Borromeo Bagwis has managed his fishing boat business for 30 years. He spent his free time with his wife and children, and on weekends he would walk three kilometers daily to stay in shape. But everything changed when Bagwis lost consciousness one Sunday morning.
“The last time I remember was feeding the fishes in the nearby pond. I am fortunate that I did not fell in the water and drowned” says Bagwis. “It was heartbreaking to hear the doctor saying my kidneys were functioning at only 40 per cent capacity due to uncontrolled diabetes.”
Bagwis began taking medication to control diabetes and maintain kidney function. “I have managed to avoid dialysis for 15 years since I have strictly followed my exercise and low-salt, low carbohydrate diet plan. I have learned to prioritize my health after I was diagnosed with chronic kidney disease.”
There is No Exclusivity with Chronic Kidney Disease (CKD)
Kidney disease does not discriminate. Regardless of race, age and gender, one in 10 people have some degree of CKD. African Americans, Hispanics, American Indians and people of South Asian origin (those from India, Bangladesh, Sri Lanka or Pakistan) have increased risk of developing CKD due to higher rates of diabetes and hypertension in these communities. Recent reports show predilection of CKD with increasing age (partly due to normal aging of their kidneys) and in women with chronic diabetes (driven by kidney filtration rate).
Silent Epidemic: Damaged Kidneys Develop Overtime
The condition strikes silently, giving its victims the impression that they are healthy while their kidneys become irreparably damaged. Like Bagwis, most people do not know that they are affected until they have lost considerable kidney function. Some people are diagnosed by chance. When Anna Sy took a blood exam as prerequisite to karate class enrollment fifteen years ago, tests showed that she had hypertension, and further evaluation uncovered silent CKD.
“I was not aware that kidney problems can result from high blood pressure,” Sy says. “I was fit enough to run and play sports with my kids all day long.”
The two most common causes of the disease—hypertension and diabetes, which are associated with obesity—have become more widespread. In ten years, twice as many people could have CKD, according to some estimates.

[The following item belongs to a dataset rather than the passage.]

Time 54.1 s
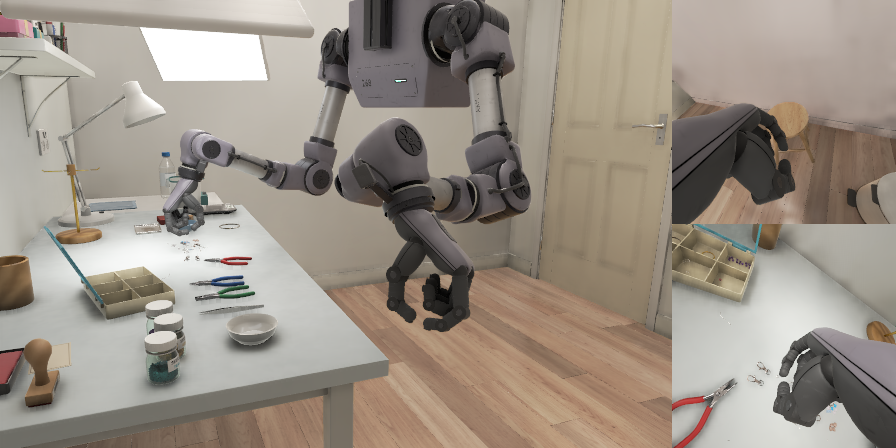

Several conditions, including infections and genetic conditions, can also cause kidney disease, which damages both kidneys. When the kidneys do not function properly, waste and protein build up in the bloodstream, leading to hypertension and other problems that further damage the kidneys.
Research shows that 90 per cent do not die directly from CKD, but from cardiovascular events associated with it, such as heart attack or stroke. For the majority of these patients, when their kidney function goes down, their cardiovascular events go up exponentially. “End stage kidney disease is just tip of the iceberg,” says Dr. Clariz Gonzales, a practicing nephrologist in Marinduque. “We are trying to educate the public, since most patients do not consider their kidneys important.”
CKD Progression Can be Slowed Down with the Right Treatment
Lifestyle changes and medication may slow kidney disease in earlystage patients, while endstage patients may receive dialysis or transplantation.
Sy has maintained kidney function by taking Angiotensin-converting enzyme (ACE) inhibitors, a class of blood pressure lowering medication that slow down or prevent further kidney damage. “I see ladies my age and they are fat, sitting in front of the TV eating treats,” says Sy, now 55. “I was fighting for fifteen years to get my health back. I think I am healthier than people in my age group because I learned to value health at a very young age.”
Soon, new treatments may ease kidney patients’ lives. Drugs that inhibit sodium absorption may help patients keep from further damaging their kidneys. Wearable artificial kidney, which could replace the need to connect to stationary dialysis machines, will increase the dialysis time from 150 hours per week continuously instead of there to four hours a day, making toxin removal process more efficient.
There is Still Life after Kidney Transplant
Patients with end stage disease can thrive after a transplant. Faye Daliva learned that she had kidney disease at 20, and needed dialysis four years later. Her sister donated a kidney and the surgery changed her life.
“The main difference is the energy,” Daliva says. “When I was on dialysis, I could not keep up with my younger sister when she started joining fun run events. That is not a problem anymore. I might join her soon.” “Transplant recipients take immunosuppressant drugs to prevent organ rejection, and their kidney function is lower than a healthy person’s. But they can live active lives again,” Gonzales adds.